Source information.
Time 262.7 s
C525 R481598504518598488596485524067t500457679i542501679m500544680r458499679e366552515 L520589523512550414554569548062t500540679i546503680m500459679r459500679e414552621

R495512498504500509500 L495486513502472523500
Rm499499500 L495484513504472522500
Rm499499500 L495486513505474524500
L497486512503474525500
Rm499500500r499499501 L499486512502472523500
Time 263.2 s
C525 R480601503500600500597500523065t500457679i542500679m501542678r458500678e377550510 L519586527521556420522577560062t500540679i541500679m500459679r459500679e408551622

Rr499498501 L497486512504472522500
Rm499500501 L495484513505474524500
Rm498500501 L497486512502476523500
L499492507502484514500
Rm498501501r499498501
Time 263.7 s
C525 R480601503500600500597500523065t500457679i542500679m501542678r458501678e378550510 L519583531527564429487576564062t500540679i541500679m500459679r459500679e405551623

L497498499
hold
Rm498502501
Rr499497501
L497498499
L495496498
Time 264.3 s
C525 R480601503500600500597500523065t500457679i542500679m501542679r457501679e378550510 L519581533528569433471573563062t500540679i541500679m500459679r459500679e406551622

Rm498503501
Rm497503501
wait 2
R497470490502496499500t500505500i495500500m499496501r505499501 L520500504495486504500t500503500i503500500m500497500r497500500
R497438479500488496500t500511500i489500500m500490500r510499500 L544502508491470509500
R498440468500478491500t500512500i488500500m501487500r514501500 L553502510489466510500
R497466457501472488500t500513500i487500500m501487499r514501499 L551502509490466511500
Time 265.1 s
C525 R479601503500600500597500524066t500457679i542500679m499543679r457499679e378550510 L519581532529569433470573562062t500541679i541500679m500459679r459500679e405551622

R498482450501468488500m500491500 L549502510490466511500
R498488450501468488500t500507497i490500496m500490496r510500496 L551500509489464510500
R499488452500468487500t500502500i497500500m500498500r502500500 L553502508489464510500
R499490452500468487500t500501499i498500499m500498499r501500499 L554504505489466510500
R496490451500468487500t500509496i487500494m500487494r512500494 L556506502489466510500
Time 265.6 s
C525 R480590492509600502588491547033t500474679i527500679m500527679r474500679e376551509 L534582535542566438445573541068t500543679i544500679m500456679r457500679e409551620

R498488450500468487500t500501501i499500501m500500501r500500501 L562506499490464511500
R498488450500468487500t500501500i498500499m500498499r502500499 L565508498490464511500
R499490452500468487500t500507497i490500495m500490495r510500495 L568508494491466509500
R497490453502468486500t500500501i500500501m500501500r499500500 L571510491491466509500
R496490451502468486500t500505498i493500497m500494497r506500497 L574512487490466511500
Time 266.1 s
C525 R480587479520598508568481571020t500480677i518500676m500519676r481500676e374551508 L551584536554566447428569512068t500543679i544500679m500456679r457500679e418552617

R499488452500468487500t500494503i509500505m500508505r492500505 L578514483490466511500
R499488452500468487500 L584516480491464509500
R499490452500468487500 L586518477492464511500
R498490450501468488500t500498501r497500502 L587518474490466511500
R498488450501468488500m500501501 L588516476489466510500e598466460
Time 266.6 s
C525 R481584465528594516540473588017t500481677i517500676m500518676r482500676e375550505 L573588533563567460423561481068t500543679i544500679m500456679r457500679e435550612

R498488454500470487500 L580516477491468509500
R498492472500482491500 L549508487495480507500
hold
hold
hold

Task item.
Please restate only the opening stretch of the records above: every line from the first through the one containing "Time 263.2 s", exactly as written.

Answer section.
Time 262.7 s
C525 R481598504518598488596485524067t500457679i542501679m500544680r458499679e366552515 L520589523512550414554569548062t500540679i546503680m500459679r459500679e414552621

R495512498504500509500 L495486513502472523500
Rm499499500 L495484513504472522500
Rm499499500 L495486513505474524500
L497486512503474525500
Rm499500500r499499501 L499486512502472523500
Time 263.2 s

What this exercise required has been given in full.